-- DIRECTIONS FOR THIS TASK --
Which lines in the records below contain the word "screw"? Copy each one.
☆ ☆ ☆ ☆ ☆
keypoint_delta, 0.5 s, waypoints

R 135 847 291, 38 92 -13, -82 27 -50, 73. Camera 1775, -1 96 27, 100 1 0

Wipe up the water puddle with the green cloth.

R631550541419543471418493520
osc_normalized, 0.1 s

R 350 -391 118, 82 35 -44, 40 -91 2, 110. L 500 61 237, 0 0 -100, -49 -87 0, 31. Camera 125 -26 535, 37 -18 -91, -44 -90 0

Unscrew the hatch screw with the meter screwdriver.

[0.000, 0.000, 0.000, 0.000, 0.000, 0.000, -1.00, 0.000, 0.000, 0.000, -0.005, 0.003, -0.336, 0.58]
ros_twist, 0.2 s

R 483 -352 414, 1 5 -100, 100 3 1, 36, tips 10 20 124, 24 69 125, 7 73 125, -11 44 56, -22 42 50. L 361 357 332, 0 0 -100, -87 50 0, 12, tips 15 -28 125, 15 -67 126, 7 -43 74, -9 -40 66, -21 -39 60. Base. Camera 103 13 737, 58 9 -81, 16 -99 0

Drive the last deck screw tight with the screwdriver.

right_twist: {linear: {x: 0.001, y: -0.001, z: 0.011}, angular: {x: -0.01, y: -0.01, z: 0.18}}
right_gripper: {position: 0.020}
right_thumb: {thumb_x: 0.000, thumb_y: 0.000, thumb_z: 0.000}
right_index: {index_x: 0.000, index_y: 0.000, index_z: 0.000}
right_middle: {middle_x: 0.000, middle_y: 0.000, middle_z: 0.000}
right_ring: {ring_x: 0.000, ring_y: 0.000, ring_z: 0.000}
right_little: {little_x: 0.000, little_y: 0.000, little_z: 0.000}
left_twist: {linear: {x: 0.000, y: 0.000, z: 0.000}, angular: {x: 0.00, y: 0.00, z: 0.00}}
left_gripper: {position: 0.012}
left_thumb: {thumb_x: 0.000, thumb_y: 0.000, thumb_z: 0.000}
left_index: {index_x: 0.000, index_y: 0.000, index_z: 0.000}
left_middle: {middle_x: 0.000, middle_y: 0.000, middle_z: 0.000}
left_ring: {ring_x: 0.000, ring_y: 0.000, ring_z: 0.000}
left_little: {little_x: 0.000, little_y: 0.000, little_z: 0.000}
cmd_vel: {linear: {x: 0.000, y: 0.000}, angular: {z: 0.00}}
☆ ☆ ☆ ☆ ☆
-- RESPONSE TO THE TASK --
Unscrew the hatch screw with the meter screwdriver.
Drive the last deck screw tight with the screwdriver.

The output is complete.